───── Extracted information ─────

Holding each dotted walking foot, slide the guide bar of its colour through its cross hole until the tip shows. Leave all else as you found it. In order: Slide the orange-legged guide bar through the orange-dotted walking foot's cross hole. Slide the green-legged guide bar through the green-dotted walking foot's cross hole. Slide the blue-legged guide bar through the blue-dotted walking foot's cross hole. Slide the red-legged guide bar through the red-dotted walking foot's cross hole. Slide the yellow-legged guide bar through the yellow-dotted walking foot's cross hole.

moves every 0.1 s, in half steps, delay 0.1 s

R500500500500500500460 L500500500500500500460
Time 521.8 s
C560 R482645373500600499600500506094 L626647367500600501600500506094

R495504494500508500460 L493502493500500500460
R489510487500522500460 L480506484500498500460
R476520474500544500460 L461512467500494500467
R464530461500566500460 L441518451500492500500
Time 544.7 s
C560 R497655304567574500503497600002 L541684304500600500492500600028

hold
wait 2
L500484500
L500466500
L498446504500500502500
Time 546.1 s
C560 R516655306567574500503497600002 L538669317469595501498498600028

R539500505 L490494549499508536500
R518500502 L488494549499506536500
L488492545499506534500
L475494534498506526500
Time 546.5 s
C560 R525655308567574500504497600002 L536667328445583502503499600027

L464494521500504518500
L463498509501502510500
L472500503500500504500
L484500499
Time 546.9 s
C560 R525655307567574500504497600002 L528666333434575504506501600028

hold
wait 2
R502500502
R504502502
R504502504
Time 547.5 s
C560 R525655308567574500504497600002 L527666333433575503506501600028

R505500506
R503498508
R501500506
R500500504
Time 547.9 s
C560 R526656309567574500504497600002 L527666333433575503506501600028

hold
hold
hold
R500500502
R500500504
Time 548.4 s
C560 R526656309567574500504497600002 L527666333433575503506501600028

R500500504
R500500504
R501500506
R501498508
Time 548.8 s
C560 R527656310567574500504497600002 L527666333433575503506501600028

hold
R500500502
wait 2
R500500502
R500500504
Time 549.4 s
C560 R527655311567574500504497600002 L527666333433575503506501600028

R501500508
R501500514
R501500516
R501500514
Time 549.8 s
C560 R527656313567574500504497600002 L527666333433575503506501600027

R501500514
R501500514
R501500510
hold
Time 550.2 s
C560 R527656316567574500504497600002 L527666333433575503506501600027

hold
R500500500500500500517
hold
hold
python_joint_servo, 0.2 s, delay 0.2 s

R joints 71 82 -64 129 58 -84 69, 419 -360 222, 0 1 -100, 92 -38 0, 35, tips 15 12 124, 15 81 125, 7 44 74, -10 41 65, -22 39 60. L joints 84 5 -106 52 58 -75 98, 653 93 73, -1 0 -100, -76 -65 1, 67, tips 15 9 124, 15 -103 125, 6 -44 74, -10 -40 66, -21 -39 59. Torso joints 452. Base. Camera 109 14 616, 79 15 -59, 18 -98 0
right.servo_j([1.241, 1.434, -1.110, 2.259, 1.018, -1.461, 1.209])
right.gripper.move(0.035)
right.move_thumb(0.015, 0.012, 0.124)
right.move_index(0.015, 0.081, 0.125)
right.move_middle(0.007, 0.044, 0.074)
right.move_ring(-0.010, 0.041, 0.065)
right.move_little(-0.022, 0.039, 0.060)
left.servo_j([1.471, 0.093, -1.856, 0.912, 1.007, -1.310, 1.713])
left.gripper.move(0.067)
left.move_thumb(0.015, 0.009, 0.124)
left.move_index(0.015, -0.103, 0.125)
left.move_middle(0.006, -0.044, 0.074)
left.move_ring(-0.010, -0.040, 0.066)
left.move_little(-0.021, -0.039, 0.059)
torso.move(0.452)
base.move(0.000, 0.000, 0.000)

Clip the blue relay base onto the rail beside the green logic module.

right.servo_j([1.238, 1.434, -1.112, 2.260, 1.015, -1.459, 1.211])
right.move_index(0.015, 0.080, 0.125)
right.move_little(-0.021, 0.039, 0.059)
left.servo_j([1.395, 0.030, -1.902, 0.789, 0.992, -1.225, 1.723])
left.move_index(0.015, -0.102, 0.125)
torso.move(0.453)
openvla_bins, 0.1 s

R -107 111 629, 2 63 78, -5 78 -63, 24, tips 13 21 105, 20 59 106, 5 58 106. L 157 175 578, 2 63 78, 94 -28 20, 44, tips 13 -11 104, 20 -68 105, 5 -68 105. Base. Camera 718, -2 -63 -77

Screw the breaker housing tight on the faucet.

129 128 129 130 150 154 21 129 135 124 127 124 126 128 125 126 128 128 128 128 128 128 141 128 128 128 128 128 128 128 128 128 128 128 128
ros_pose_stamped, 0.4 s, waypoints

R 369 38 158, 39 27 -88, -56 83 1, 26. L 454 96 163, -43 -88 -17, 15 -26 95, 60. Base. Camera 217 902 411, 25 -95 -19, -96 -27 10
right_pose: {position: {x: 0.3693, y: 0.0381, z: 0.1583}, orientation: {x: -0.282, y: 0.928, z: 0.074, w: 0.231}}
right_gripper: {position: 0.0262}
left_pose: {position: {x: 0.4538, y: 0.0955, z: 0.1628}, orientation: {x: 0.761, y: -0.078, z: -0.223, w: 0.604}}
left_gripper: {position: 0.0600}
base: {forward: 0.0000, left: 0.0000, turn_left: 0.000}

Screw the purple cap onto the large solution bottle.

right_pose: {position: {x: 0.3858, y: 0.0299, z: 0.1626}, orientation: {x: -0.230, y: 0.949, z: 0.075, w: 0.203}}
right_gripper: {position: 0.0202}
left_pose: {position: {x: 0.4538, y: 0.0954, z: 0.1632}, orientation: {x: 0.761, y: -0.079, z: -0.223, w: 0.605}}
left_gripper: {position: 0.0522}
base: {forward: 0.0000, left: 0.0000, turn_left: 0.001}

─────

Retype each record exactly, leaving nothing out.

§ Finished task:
Holding each dotted walking foot, slide the guide bar of its colour through its cross hole until the tip shows. Leave all else as you found it. In order: Slide the orange-legged guide bar through the orange-dotted walking foot's cross hole. Slide the green-legged guide bar through the green-dotted walking foot's cross hole. Slide the blue-legged guide bar through the blue-dotted walking foot's cross hole. Slide the red-legged guide bar through the red-dotted walking foot's cross hole. Slide the yellow-legged guide bar through the yellow-dotted walking foot's cross hole.

moves every 0.1 s, in half steps, delay 0.1 s

R500500500500500500460 L500500500500500500460
Time 521.8 s
C560 R482645373500600499600500506094 L626647367500600501600500506094

R495504494500508500460 L493502493500500500460
R489510487500522500460 L480506484500498500460
R476520474500544500460 L461512467500494500467
R464530461500566500460 L441518451500492500500
Time 544.7 s
C560 R497655304567574500503497600002 L541684304500600500492500600028

hold
wait 2
L500484500
L500466500
L498446504500500502500
Time 546.1 s
C560 R516655306567574500503497600002 L538669317469595501498498600028

R539500505 L490494549499508536500
R518500502 L488494549499506536500
L488492545499506534500
L475494534498506526500
Time 546.5 s
C560 R525655308567574500504497600002 L536667328445583502503499600027

L464494521500504518500
L463498509501502510500
L472500503500500504500
L484500499
Time 546.9 s
C560 R525655307567574500504497600002 L528666333434575504506501600028

hold
wait 2
R502500502
R504502502
R504502504
Time 547.5 s
C560 R525655308567574500504497600002 L527666333433575503506501600028

R505500506
R503498508
R501500506
R500500504
Time 547.9 s
C560 R526656309567574500504497600002 L527666333433575503506501600028

hold
hold
hold
R500500502
R500500504
Time 548.4 s
C560 R526656309567574500504497600002 L527666333433575503506501600028

R500500504
R500500504
R501500506
R501498508
Time 548.8 s
C560 R527656310567574500504497600002 L527666333433575503506501600028

hold
R500500502
wait 2
R500500502
R500500504
Time 549.4 s
C560 R527655311567574500504497600002 L527666333433575503506501600028

R501500508
R501500514
R501500516
R501500514
Time 549.8 s
C560 R527656313567574500504497600002 L527666333433575503506501600027

R501500514
R501500514
R501500510
hold
Time 550.2 s
C560 R527656316567574500504497600002 L527666333433575503506501600027

hold
R500500500500500500517
hold
hold
python_joint_servo, 0.2 s, delay 0.2 s

R joints 71 82 -64 129 58 -84 69, 419 -360 222, 0 1 -100, 92 -38 0, 35, tips 15 12 124, 15 81 125, 7 44 74, -10 41 65, -22 39 60. L joints 84 5 -106 52 58 -75 98, 653 93 73, -1 0 -100, -76 -65 1, 67, tips 15 9 124, 15 -103 125, 6 -44 74, -10 -40 66, -21 -39 59. Torso joints 452. Base. Camera 109 14 616, 79 15 -59, 18 -98 0
right.servo_j([1.241, 1.434, -1.110, 2.259, 1.018, -1.461, 1.209])
right.gripper.move(0.035)
right.move_thumb(0.015, 0.012, 0.124)
right.move_index(0.015, 0.081, 0.125)
right.move_middle(0.007, 0.044, 0.074)
right.move_ring(-0.010, 0.041, 0.065)
right.move_little(-0.022, 0.039, 0.060)
left.servo_j([1.471, 0.093, -1.856, 0.912, 1.007, -1.310, 1.713])
left.gripper.move(0.067)
left.move_thumb(0.015, 0.009, 0.124)
left.move_index(0.015, -0.103, 0.125)
left.move_middle(0.006, -0.044, 0.074)
left.move_ring(-0.010, -0.040, 0.066)
left.move_little(-0.021, -0.039, 0.059)
torso.move(0.452)
base.move(0.000, 0.000, 0.000)

Clip the blue relay base onto the rail beside the green logic module.

right.servo_j([1.238, 1.434, -1.112, 2.260, 1.015, -1.459, 1.211])
right.move_index(0.015, 0.080, 0.125)
right.move_little(-0.021, 0.039, 0.059)
left.servo_j([1.395, 0.030, -1.902, 0.789, 0.992, -1.225, 1.723])
left.move_index(0.015, -0.102, 0.125)
torso.move(0.453)
openvla_bins, 0.1 s

R -107 111 629, 2 63 78, -5 78 -63, 24, tips 13 21 105, 20 59 106, 5 58 106. L 157 175 578, 2 63 78, 94 -28 20, 44, tips 13 -11 104, 20 -68 105, 5 -68 105. Base. Camera 718, -2 -63 -77

Screw the breaker housing tight on the faucet.

129 128 129 130 150 154 21 129 135 124 127 124 126 128 125 126 128 128 128 128 128 128 141 128 128 128 128 128 128 128 128 128 128 128 128
ros_pose_stamped, 0.4 s, waypoints

R 369 38 158, 39 27 -88, -56 83 1, 26. L 454 96 163, -43 -88 -17, 15 -26 95, 60. Base. Camera 217 902 411, 25 -95 -19, -96 -27 10
right_pose: {position: {x: 0.3693, y: 0.0381, z: 0.1583}, orientation: {x: -0.282, y: 0.928, z: 0.074, w: 0.231}}
right_gripper: {position: 0.0262}
left_pose: {position: {x: 0.4538, y: 0.0955, z: 0.1628}, orientation: {x: 0.761, y: -0.078, z: -0.223, w: 0.604}}
left_gripper: {position: 0.0600}
base: {forward: 0.0000, left: 0.0000, turn_left: 0.000}

Screw the purple cap onto the large solution bottle.

right_pose: {position: {x: 0.3858, y: 0.0299, z: 0.1626}, orientation: {x: -0.230, y: 0.949, z: 0.075, w: 0.203}}
right_gripper: {position: 0.0202}
left_pose: {position: {x: 0.4538, y: 0.0954, z: 0.1632}, orientation: {x: 0.761, y: -0.079, z: -0.223, w: 0.605}}
left_gripper: {position: 0.0522}
base: {forward: 0.0000, left: 0.0000, turn_left: 0.001}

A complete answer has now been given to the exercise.